"...
Clinton's double-digit lead in California polls over Sen. Barack Obama is misleading. Subtract a Latino voting bloc whose dependability to show up Election Day always has been shaky, and Clinton is no better than even in the state, with Obama gaining. To encourage this brown firewall, the Clinton campaign may be drifting into encouragement of brown vs. black racial conflict by condoning Latino racial hostility to the first African-American with a chance to become president.
Experienced California Democratic politicians doubt the validity of Clinton's double-digit polling lead in the state. At the heart of Obama's support are upper-income Democrats (in exceptional supply here) and young voters whose intentions are difficult to predict. Will the state's huge, currently passive college campuses erupt in an outpouring of Obama voters?
The demographics are most important. Clinton has dramatically lost support among blacks, trailing Obama 58 percent to 24 percent. It is a virtual dead heat among white non-Hispanics, 32 percent to 30 percent. Therefore, the 12-point overall lead derives from a 59 percent to 19 percent Clinton edge among Latinos.
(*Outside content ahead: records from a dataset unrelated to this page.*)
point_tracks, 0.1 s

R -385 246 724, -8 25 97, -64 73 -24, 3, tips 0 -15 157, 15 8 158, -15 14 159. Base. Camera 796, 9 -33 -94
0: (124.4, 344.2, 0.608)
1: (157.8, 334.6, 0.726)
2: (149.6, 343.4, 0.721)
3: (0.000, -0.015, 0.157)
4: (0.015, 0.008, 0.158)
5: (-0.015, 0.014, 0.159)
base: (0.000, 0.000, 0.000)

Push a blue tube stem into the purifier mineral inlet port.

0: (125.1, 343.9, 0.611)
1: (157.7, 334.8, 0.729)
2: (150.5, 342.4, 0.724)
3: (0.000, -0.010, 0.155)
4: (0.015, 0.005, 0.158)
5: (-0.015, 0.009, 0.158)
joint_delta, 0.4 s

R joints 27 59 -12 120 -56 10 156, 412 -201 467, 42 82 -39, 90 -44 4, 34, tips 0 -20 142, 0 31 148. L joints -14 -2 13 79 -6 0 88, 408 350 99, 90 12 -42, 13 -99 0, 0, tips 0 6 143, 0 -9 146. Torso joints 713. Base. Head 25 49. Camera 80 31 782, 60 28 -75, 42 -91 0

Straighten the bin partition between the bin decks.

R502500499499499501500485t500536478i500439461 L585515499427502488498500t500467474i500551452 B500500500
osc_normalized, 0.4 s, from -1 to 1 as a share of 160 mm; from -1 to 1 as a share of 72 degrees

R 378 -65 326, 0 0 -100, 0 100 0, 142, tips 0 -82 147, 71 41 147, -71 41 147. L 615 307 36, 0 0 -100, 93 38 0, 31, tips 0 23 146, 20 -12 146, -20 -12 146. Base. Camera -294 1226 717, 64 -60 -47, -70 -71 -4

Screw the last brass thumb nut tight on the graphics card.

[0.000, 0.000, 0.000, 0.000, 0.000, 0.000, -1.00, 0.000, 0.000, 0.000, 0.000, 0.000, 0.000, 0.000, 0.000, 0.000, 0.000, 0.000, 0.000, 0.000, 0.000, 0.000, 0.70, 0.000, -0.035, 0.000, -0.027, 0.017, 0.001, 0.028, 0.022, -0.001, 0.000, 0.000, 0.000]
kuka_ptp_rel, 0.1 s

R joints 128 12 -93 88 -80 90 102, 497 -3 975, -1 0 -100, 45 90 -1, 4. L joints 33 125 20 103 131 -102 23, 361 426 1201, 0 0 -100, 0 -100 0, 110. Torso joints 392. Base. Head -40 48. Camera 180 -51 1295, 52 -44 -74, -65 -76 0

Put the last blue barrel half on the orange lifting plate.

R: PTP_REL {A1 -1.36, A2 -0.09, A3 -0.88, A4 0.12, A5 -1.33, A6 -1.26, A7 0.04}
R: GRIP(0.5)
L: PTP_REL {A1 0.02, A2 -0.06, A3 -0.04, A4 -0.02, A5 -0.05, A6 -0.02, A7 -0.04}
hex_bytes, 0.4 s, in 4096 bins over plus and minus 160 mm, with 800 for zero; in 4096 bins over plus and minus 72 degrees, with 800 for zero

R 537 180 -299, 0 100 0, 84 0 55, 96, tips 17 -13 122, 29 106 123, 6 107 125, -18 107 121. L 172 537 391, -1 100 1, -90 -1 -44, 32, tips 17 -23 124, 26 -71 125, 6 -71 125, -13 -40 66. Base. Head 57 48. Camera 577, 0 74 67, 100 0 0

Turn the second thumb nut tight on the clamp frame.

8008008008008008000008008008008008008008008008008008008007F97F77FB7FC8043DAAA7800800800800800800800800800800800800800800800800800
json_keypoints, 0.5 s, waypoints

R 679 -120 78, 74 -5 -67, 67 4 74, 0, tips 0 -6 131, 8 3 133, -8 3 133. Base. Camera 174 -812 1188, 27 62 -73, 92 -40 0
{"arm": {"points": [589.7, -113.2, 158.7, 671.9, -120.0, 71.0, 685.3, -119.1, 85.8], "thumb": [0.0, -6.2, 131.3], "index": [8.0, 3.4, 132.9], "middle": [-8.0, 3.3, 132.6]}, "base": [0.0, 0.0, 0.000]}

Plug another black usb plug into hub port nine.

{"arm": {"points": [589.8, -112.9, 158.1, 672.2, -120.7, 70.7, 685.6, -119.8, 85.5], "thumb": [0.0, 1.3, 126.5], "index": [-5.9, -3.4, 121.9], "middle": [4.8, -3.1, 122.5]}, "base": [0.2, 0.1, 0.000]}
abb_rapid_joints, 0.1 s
In California, the Latino vote is notoriously undependable in actually voting, especially when compared with African-Americans. How the Clinton campaign deals with Hispanic voters is a sensitive matter, but sensitivity never has been a hallmark of the Clinton style.
snip...
Asked whether Latinos will refuse to vote for him, Obama got a laugh when he replied: "Not in Illinois. They all voted for me."
Read it all here:
http://www.realclearpolitics.com/articles/2008/01/hillarys_latino_firewall.htmlIf Obama wins in CA, he becomes the new frontrunner. A tie is, in the long run, a loss. He must defeat Hillary in the most populous and diverse state in the union. If NV voter patterns continue (Blacks turnout disproportionately high; Hispanic turnout disproportionately low), Obama may spring a monumental upset in California, a state that is politically golden.